O PSD foi assediado tanto por Lula como por Bolsonaro para compor o arco de alianças de cada uma dessas candidaturas, mas o senhor acabou não apoiando oficialmente nenhum dos dois. Por quê?
Porque o projeto do partido era ter uma candidatura própria. É muito importante que nas eleições os partidos se apresentem com candidatos próprios, que levem a imagem e as propostas da legenda adiante. E nos esforçamos muito para que tivéssemos um candidato. O nome natural seria o Rodrigo Pacheco, que se filiou ao PSD e se elegeu presidente do Senado. Criamos circunstâncias que poderiam favorecer sua candidatura, mas no momento em que ele entendeu que a sua posição como presidente do Senado era mais importante para o Brasil do que como pré-candidato, nos esforçamos para viabilizar outra candidatura e fizemos um convite para o Eduardo Leite, que não aceitou a missão. Na impossibilidade de ter uma candidatura própria, o caminho natural seria a neutralidade, já que o partido estava dividido ao meio entre apoiar Lula ou Bolsonaro.

O senhor acha que tanto Lula como Bolsonaro não são boas opções para o País?
O PSD entendia que era importante apresentar uma alternativa e que o caminho não era nem um e nem outro. Agora no segundo turno, evidentemente, vamos nos posicionar entre um e outro, mas no primeiro turno qualquer manifestação seria até inadequada, em especial vindo do presidente de um partido que precisa se preservar para manter sua unidade. Afinal, fizemos uma pesquisa entre os diretórios estaduais e metade queria um e a outra metade o outro. No segundo turno, contudo, vamos escolher um dos dois.

Entre os dois, qual deles têm maiores possibilidades de recolocar o País no rumo do desenvolvimento?
Olha, eu sou um democrata. Acredito na democracia. Sei da importância das eleições e, portanto, quem ganhar terá, da nossa parte, todo apoio para que se retome o desenvolvimento, e terá também toda a nossa oposição para aquilo que não contribuir para o desenvolvimento do País.
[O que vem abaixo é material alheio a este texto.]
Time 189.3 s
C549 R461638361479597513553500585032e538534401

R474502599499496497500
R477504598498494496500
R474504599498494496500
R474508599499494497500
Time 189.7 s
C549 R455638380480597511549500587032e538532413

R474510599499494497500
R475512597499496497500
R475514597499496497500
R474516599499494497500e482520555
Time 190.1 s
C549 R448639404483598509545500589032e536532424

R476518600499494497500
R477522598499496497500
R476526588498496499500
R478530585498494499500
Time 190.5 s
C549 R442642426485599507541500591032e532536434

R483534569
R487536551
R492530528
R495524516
No início da campanha, o senhor chegou a estar mais próximo de Lula e inclusive compareceu ao jantar organizado pelo grupo Prerrogativas em apoio a ele. Todos os presidentes dos partidos presentes fizeram uma foto com ele. Por que o senhor preferiu não aparecer na foto?
O jantar foi uma homenagem ao ex-presidente e eu participei. A foto foi dos líderes dos partidos que estavam apoiando sua candidatura e o PSD não estava apoiando. De uma maneira educada não participei da foto. Mas o meu respeito ao ex-presidente ficou claro com meu comparecimento ao jantar e nos encontros frequentes que eu tenho tido com ele.
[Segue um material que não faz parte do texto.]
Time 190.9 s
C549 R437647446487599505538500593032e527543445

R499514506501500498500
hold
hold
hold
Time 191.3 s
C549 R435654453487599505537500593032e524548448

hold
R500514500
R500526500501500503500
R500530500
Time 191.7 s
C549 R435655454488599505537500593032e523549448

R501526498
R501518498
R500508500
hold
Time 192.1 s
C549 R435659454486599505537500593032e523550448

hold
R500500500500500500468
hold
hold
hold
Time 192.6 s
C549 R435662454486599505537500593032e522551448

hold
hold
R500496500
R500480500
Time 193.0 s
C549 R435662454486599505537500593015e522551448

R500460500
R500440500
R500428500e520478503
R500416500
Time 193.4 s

Todos os diretórios estaduais do PSD chegaram a responder a uma pesquisa sobre a preferência entre Lula e Bolsonaro e não houve consenso?
Exatamente, essa é a razão da posição de neutralidade do partido. A consulta feita deu um resultado mostrando que o partido estava rigorosamente dividido. Uma parte preferindo o caminho para a esquerda e a outra parte optando pelo caminho para a direita. Hoje temos o governador Ratinho (PR), apoiando Bolsonaro, e temos o Alexandre Kalil (MG), apoiando Lula.

Em um eventual segundo turno, o senhor pretende consultar os diretórios novamente sobre o apoio a Lula ou a Bolsonaro?
Sim, mas tudo tem seu prazo. No primeiro turno tudo é mais lento. No segundo turno, ouviremos governadores eleitos, as novas bancadas de deputados e dos senadores para tormarmos uma posição com a maior unidade possível. Qualquer manifestação minha agora seria totalmente inadequada. No momento certo nós vamos ter essa discussão, que será bastante rápida e será feita no intervalo de um turno para o outro. Mas jamais iniciaríamos essa discussão agora.